Méditer sur l'impermanence, c'est précisément prendre conscience
de cela. Mais c'est aussi prendre conscience de l'impermanence
subtile à l’œuvre dans tous les phénomènes : d'instant en
instant, les phénomènes se transforment même si leur apparence
reste inchangée. Une table peut sembler identique d'un instant à
l'autre, mais, au niveau moléculaire, il y a un mouvement des
molécules (que l'on appelle le « mouvement brownien »).
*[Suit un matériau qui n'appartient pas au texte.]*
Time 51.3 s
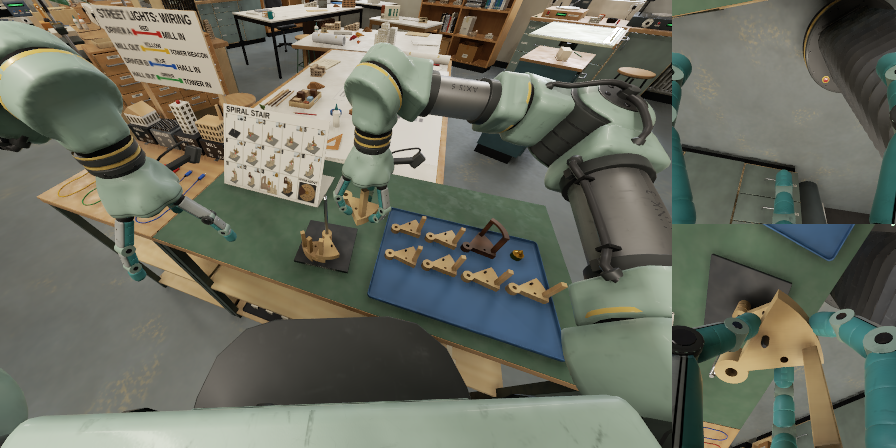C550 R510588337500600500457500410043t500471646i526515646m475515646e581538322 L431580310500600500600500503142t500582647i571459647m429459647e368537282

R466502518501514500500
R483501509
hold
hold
La table n'est donc pas figée dans son être, même si son apparence
semble rester identique d'un instant à l'autre.
Notre
corps, non plus, n'est pas figé ; l'air va et vient dans les
poumons, notre cœur bat, le sang circule dans nos veines. Notre
perception, elle aussi, change d'un instant à l'autre. Le mot
sanskrit pour faculté sensorielle est indriya,
un mot qui, étymologiquement, est rattaché à Indra, le dieu de la
foudre. Il y a là l'idée que notre perception est une suite
d'éclairs qui font irruption dans le champ de notre conscience et
qui semblent receler une continuité, comme quand on semble faire un
cercle de feu en faisant tournoyer une torche dans les airs. La
conscience elle-même est une série d'instants de conscience
discontinus. Méditer l'impermanence, c'est donc s'accoutumer aux
incessantes fluctuations qui ont cours d'instant en instant dans le
monde et dans notre perception, même si ces fluctuations sont
infinitésimales.
Enfin,
il y a des pratiquants qui s'adonnent à l'attention au va-et-vient
de la respiration. Et c'est cette pratique que l'on va envisager
maintenant. Bien sûr, toutes ces méditations ne sont pas isolées
les unes d'avec les autres ; elles sont largement
interconnectées. De la même façon, un moine qui s'adonne à une
pratique ne doit pas être vu indépendamment d'un autre pratiquant
qui s'adonnerait à une autre méditation. Un moine qui développe
l'amour bienveillant illimité peut inspirer et stimuler un autre
moine qui s'adonner à la conscience du va-et-vient de la
respiration, et vice-versa.
Une
dernière chose : le soûtra est le compte-rendu d'un
enseignement donné par le Bouddha à des moines. Il peut aussi bien
s'adresser à des pratiquants laïcs ! Au départ, ces
techniques n'étaient destinées qu'aux moines ; aux laïcs, on
laissait des conseils de bonne conduite et la possibilité
d'accumuler un bon karma en venant en aide aux moines et à la
communauté monastique. Néanmoins, du temps du Bouddha, des laïcs
ont insisté sur le fait que ces instructions sur la méditation pouvaient leur
être utile, même si la possibilité de méditer avec autant de
temps et autant d'ardeur que les moines. De fait, ces conseils de
méditation peuvent être favorables à tous.